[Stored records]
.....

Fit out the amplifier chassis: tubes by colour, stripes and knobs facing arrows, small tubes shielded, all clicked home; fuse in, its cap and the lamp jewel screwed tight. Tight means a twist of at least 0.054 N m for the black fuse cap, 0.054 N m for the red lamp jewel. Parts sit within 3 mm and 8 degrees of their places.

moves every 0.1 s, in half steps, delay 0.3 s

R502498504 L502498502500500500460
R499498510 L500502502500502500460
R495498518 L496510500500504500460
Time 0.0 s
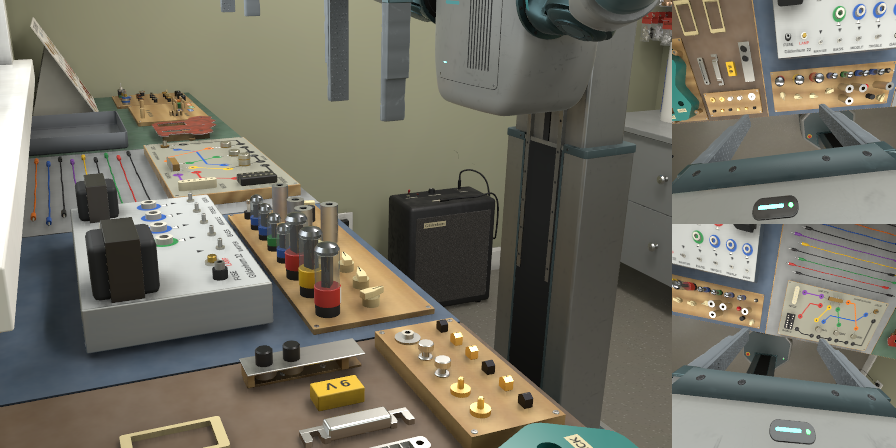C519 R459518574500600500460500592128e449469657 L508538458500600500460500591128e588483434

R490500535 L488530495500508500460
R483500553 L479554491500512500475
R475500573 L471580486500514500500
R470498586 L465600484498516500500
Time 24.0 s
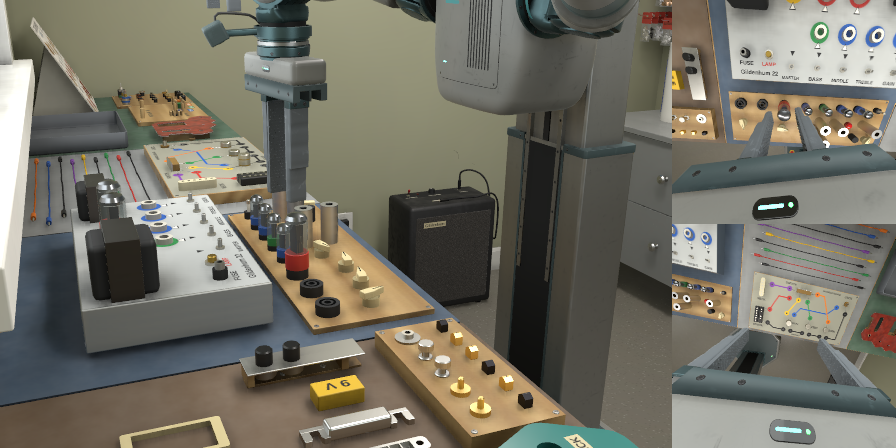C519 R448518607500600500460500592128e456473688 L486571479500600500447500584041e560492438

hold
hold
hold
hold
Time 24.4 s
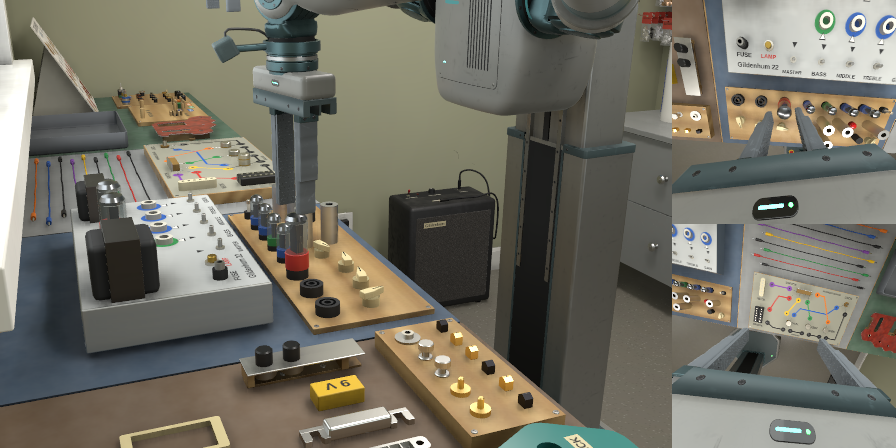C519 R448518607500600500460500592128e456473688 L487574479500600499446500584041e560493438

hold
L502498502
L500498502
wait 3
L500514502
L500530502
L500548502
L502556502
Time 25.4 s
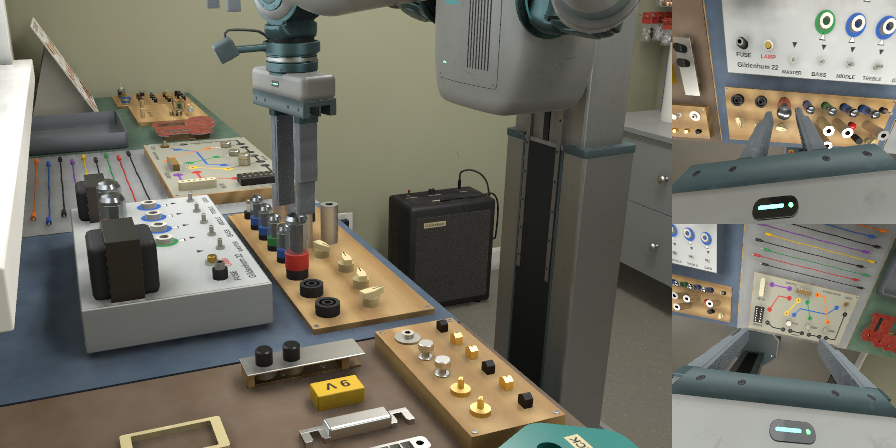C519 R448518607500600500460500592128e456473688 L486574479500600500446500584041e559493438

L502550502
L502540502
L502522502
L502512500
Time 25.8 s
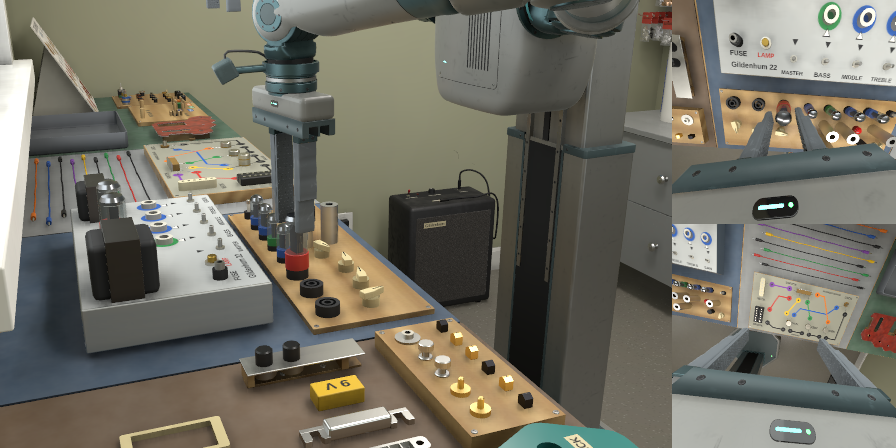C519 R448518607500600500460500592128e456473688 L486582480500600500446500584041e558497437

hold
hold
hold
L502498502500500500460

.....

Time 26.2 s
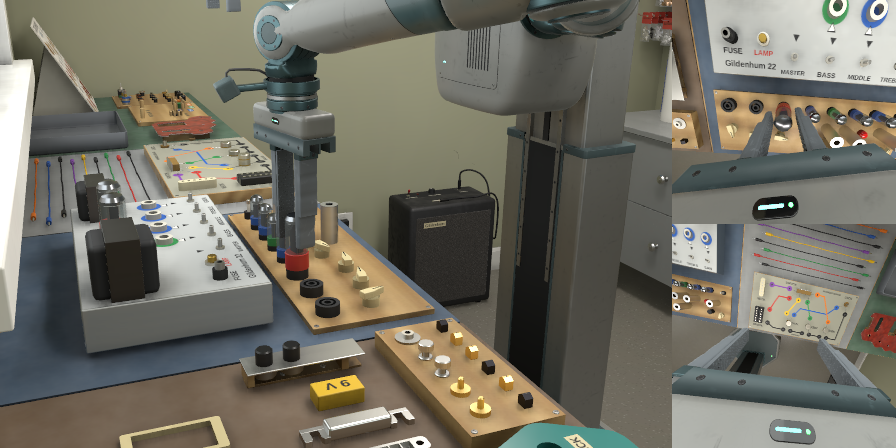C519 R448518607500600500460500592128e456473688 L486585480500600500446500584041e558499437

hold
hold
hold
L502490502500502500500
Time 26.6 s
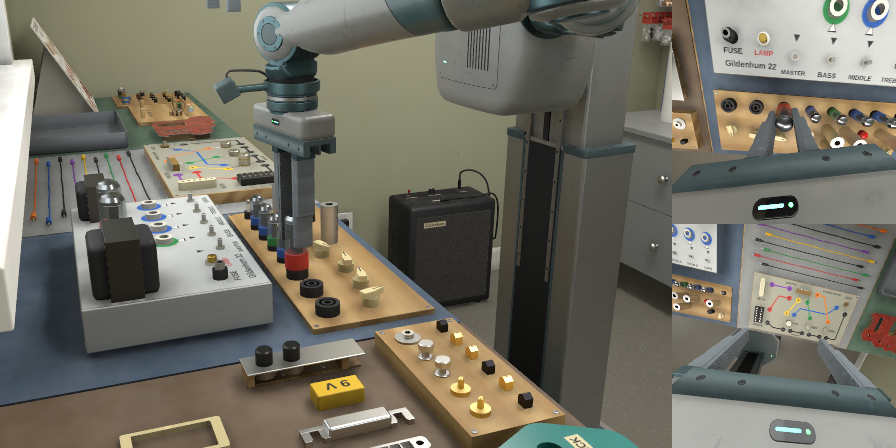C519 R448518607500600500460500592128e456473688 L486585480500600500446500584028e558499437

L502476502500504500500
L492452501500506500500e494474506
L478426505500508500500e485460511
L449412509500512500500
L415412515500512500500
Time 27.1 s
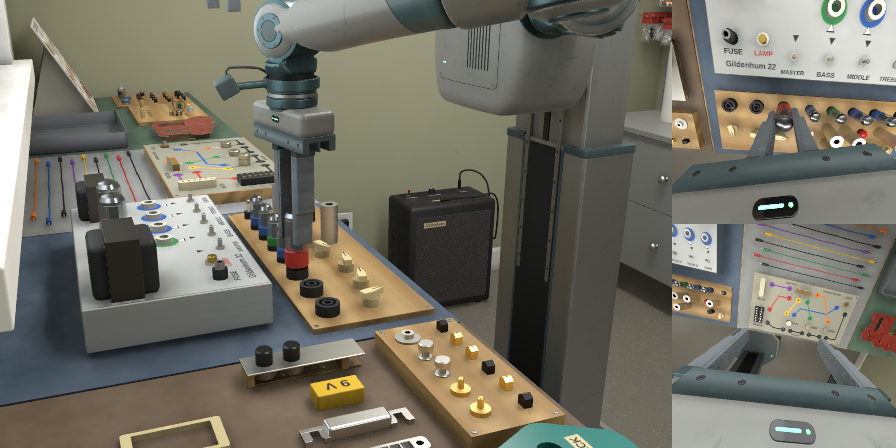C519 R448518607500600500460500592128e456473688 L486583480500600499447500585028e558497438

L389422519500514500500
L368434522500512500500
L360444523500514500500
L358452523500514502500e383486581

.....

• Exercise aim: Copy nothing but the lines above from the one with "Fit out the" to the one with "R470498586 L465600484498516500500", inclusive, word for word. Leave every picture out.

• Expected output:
Fit out the amplifier chassis: tubes by colour, stripes and knobs facing arrows, small tubes shielded, all clicked home; fuse in, its cap and the lamp jewel screwed tight. Tight means a twist of at least 0.054 N m for the black fuse cap, 0.054 N m for the red lamp jewel. Parts sit within 3 mm and 8 degrees of their places.

moves every 0.1 s, in half steps, delay 0.3 s

R502498504 L502498502500500500460
R499498510 L500502502500502500460
R495498518 L496510500500504500460
Time 0.0 s
C519 R459518574500600500460500592128e449469657 L508538458500600500460500591128e588483434

R490500535 L488530495500508500460
R483500553 L479554491500512500475
R475500573 L471580486500514500500
R470498586 L465600484498516500500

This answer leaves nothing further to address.